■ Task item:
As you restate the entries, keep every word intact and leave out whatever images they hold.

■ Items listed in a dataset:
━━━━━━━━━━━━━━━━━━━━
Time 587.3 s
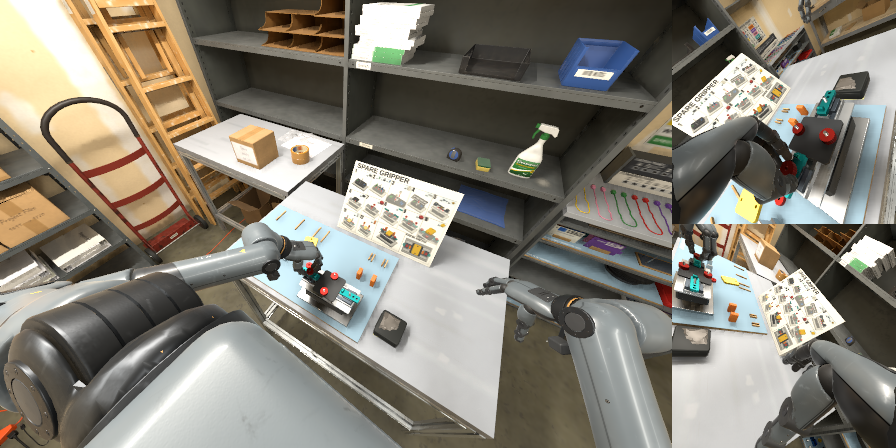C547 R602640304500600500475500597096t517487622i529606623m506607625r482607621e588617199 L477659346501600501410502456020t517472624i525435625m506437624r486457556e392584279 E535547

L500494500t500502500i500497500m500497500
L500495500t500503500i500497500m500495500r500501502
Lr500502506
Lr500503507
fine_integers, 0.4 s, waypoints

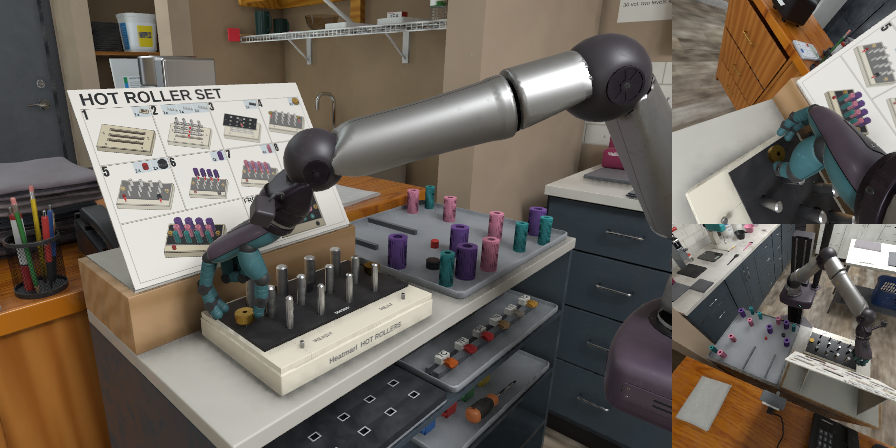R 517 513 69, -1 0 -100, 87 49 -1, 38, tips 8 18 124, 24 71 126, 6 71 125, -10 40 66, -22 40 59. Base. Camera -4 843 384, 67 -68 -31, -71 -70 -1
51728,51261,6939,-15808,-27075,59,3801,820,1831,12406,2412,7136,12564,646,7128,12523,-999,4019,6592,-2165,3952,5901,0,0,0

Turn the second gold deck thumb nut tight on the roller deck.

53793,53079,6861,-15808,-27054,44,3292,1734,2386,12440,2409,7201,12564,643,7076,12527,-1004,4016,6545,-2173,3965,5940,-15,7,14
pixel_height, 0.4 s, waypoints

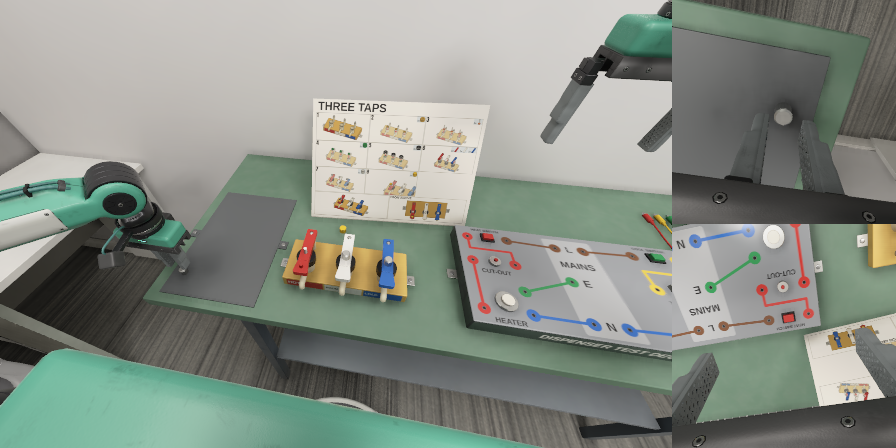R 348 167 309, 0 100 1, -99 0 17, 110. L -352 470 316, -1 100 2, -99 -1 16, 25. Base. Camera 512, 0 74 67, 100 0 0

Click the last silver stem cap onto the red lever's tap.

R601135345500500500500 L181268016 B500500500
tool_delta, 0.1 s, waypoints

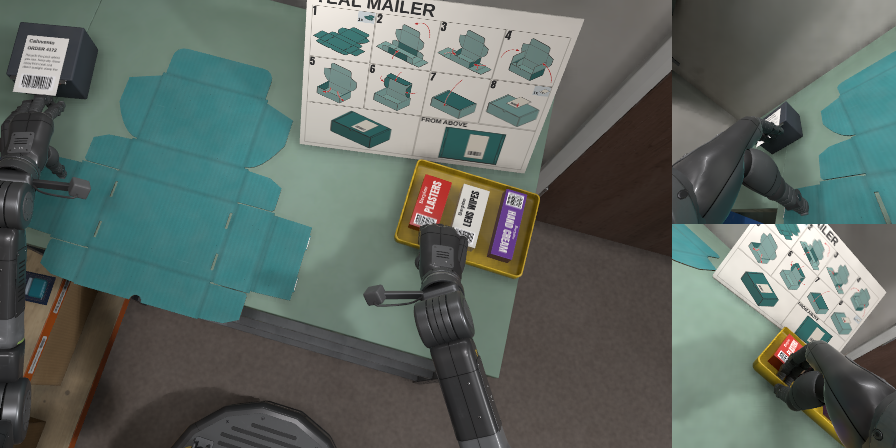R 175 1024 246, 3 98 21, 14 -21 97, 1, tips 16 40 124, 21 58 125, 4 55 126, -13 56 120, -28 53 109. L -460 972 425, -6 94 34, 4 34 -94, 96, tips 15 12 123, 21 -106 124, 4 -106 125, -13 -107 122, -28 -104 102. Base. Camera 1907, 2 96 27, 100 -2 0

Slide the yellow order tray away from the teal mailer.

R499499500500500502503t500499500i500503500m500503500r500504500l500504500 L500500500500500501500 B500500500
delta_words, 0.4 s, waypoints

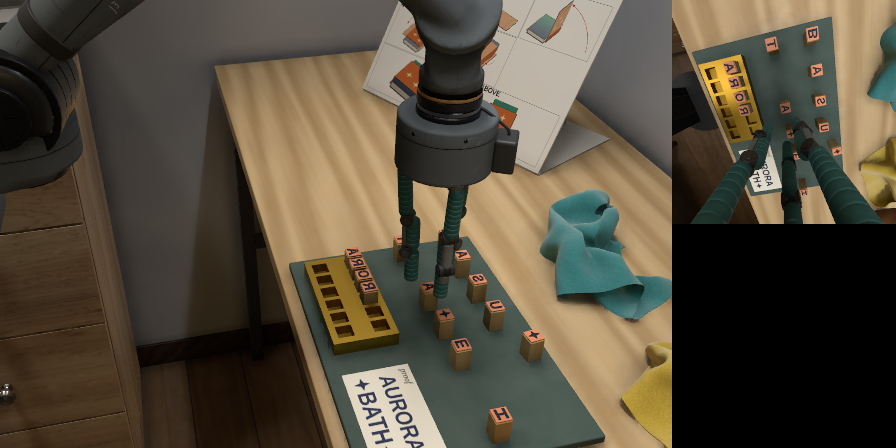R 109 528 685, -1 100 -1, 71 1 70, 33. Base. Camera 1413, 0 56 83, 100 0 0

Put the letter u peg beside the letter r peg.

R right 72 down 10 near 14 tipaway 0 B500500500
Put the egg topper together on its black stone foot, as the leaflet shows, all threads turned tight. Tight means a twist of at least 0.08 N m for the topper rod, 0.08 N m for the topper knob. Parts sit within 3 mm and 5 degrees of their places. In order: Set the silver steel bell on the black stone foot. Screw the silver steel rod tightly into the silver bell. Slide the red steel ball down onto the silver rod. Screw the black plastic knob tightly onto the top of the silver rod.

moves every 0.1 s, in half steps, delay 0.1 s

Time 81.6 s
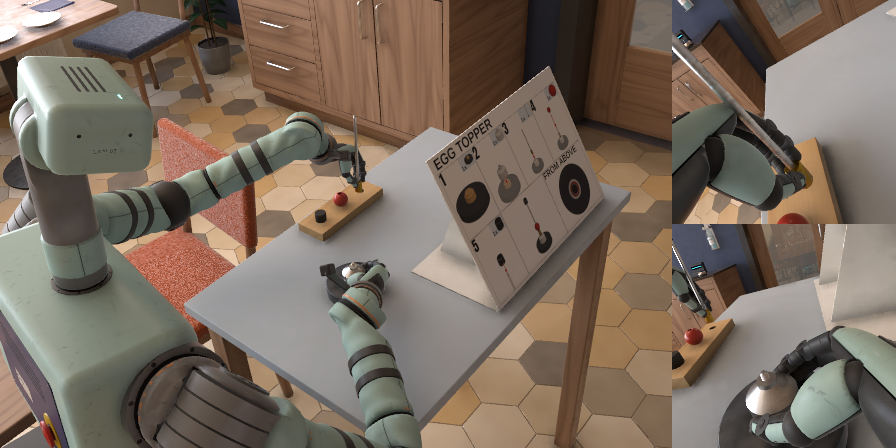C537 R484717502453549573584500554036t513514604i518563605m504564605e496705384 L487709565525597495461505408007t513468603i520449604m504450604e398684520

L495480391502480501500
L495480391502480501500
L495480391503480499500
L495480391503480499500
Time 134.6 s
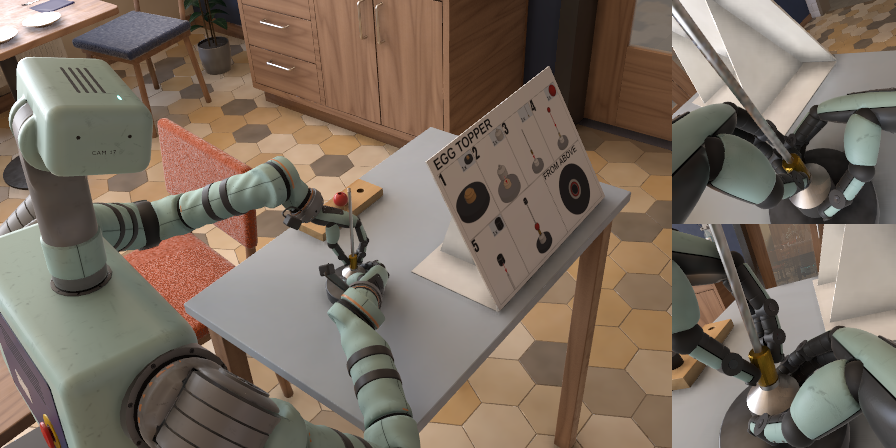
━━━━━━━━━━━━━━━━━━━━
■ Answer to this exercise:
Time 587.3 s
C547 R602640304500600500475500597096t517487622i529606623m506607625r482607621e588617199 L477659346501600501410502456020t517472624i525435625m506437624r486457556e392584279 E535547

L500494500t500502500i500497500m500497500
L500495500t500503500i500497500m500495500r500501502
Lr500502506
Lr500503507
fine_integers, 0.4 s, waypoints

R 517 513 69, -1 0 -100, 87 49 -1, 38, tips 8 18 124, 24 71 126, 6 71 125, -10 40 66, -22 40 59. Base. Camera -4 843 384, 67 -68 -31, -71 -70 -1
51728,51261,6939,-15808,-27075,59,3801,820,1831,12406,2412,7136,12564,646,7128,12523,-999,4019,6592,-2165,3952,5901,0,0,0

Turn the second gold deck thumb nut tight on the roller deck.

53793,53079,6861,-15808,-27054,44,3292,1734,2386,12440,2409,7201,12564,643,7076,12527,-1004,4016,6545,-2173,3965,5940,-15,7,14
pixel_height, 0.4 s, waypoints

R 348 167 309, 0 100 1, -99 0 17, 110. L -352 470 316, -1 100 2, -99 -1 16, 25. Base. Camera 512, 0 74 67, 100 0 0

Click the last silver stem cap onto the red lever's tap.

R601135345500500500500 L181268016 B500500500
tool_delta, 0.1 s, waypoints

R 175 1024 246, 3 98 21, 14 -21 97, 1, tips 16 40 124, 21 58 125, 4 55 126, -13 56 120, -28 53 109. L -460 972 425, -6 94 34, 4 34 -94, 96, tips 15 12 123, 21 -106 124, 4 -106 125, -13 -107 122, -28 -104 102. Base. Camera 1907, 2 96 27, 100 -2 0

Slide the yellow order tray away from the teal mailer.

R499499500500500502503t500499500i500503500m500503500r500504500l500504500 L500500500500500501500 B500500500
delta_words, 0.4 s, waypoints

R 109 528 685, -1 100 -1, 71 1 70, 33. Base. Camera 1413, 0 56 83, 100 0 0

Put the letter u peg beside the letter r peg.

R right 72 down 10 near 14 tipaway 0 B500500500
Put the egg topper together on its black stone foot, as the leaflet shows, all threads turned tight. Tight means a twist of at least 0.08 N m for the topper rod, 0.08 N m for the topper knob. Parts sit within 3 mm and 5 degrees of their places. In order: Set the silver steel bell on the black stone foot. Screw the silver steel rod tightly into the silver bell. Slide the red steel ball down onto the silver rod. Screw the black plastic knob tightly onto the top of the silver rod.

moves every 0.1 s, in half steps, delay 0.1 s

Time 81.6 s
C537 R484717502453549573584500554036t513514604i518563605m504564605e496705384 L487709565525597495461505408007t513468603i520449604m504450604e398684520

L495480391502480501500
L495480391502480501500
L495480391503480499500
L495480391503480499500
Time 134.6 s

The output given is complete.